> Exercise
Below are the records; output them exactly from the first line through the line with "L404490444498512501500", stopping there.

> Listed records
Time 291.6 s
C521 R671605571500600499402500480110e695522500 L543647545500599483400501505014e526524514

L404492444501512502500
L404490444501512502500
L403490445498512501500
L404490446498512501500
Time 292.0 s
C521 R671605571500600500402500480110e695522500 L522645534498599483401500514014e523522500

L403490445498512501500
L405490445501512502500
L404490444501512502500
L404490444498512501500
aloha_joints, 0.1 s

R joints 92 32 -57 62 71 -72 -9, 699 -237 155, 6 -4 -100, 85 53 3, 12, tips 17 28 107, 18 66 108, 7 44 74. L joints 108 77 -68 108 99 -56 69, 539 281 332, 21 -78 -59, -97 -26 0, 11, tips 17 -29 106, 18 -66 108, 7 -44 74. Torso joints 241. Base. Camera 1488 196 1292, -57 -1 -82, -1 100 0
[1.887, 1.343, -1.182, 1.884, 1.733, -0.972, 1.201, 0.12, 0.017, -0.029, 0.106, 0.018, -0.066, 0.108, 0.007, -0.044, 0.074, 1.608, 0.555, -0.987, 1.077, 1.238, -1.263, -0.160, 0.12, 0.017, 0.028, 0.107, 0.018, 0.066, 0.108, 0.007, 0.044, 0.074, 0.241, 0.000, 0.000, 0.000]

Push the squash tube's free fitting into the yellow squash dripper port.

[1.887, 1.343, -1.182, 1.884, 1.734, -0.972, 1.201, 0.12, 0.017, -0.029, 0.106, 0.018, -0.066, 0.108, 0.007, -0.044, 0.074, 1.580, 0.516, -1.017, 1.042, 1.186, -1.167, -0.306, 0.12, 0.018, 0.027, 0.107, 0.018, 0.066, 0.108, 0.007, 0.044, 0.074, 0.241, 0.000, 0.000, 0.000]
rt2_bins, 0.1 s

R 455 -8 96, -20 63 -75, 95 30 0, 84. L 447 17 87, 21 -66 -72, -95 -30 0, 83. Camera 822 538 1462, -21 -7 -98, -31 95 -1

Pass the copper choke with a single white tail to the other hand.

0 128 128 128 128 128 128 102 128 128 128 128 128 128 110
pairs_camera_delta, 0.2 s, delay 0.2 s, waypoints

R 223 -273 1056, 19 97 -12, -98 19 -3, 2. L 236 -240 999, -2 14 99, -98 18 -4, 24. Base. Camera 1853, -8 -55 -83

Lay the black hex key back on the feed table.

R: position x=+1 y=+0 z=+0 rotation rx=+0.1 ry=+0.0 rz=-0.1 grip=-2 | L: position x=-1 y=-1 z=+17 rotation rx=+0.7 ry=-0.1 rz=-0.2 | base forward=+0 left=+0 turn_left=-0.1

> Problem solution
Time 291.6 s
C521 R671605571500600499402500480110e695522500 L543647545500599483400501505014e526524514

L404492444501512502500
L404490444501512502500
L403490445498512501500
L404490446498512501500
Time 292.0 s
C521 R671605571500600500402500480110e695522500 L522645534498599483401500514014e523522500

L403490445498512501500
L405490445501512502500
L404490444501512502500
L404490444498512501500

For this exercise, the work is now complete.